In Kathy Fiscus: A Tragedy that Transfixed the Nation historian William Deverell tells the heartbreaking story of a young girl trapped in a well—a story that transfixed the nation in what would become the first live, breaking-news TV spectacle in history. Kathy Fiscus tells the story of the first live, breaking-news TV spectacle in American history.
At dusk on a spring evening in 1949, a three-year old girl fell down an abandoned well shaft in the backyard of her family’s home in San Marino, Southern California.

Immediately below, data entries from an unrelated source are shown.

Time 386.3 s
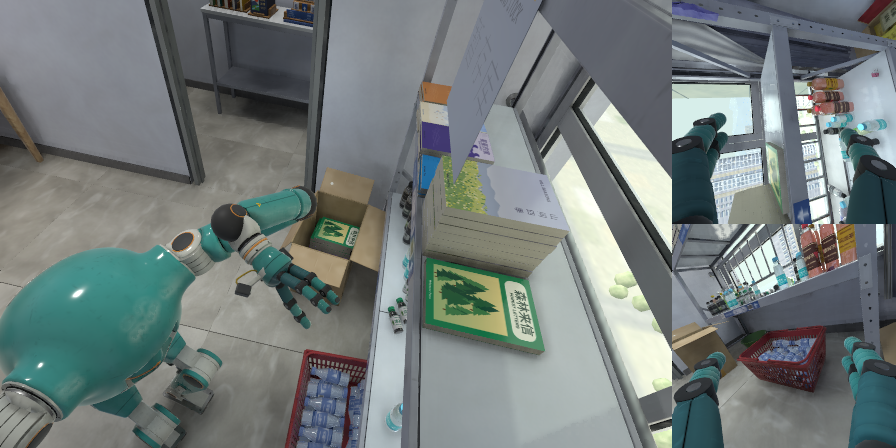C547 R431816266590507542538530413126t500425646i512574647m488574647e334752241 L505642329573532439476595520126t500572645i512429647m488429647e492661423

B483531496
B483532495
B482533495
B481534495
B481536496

Across more than two full days of a fevered rescue attempt, the fate of Kathy Fiscus remained unknown. Thousands of concerned Southern Californians rushed to the scene. Jockeys hurried over from the nearby racetracks, offering to be sent down the well after Kathy. 20th Century Fox sent over the studio’s klieg lights to illuminate the scene. Rescue workers–ditch diggers, miners, cesspool laborers, World War II veterans–dug and bored holes deep into the aquifer below, hoping to tunnel across to the old well shaft that the little girl had somehow tumbled down. The region, the nation, and the world watched and listened to every moment of the rescue attempt by way of radio, newsreel footage, and wire service reporting. They also watched live television. Because of the well’s proximity to the radio towers on nearby Mount Wilson, the rescue attempt because the first breaking-news event to be broadcast live on television. The Kathy Fiscus event invented reality television and proved that real-time television news broadcasting could work and could transfix the public.
William Deverell is professor of history and director of the Huntington-USC Institute on California and the West at the University of Southern California. He is the author of numerous studies of the nineteenth- and twentieth-century American West, including Whitewashed Adobe: The Rise of Los Angeles and the Remaking of Its Mexican Past.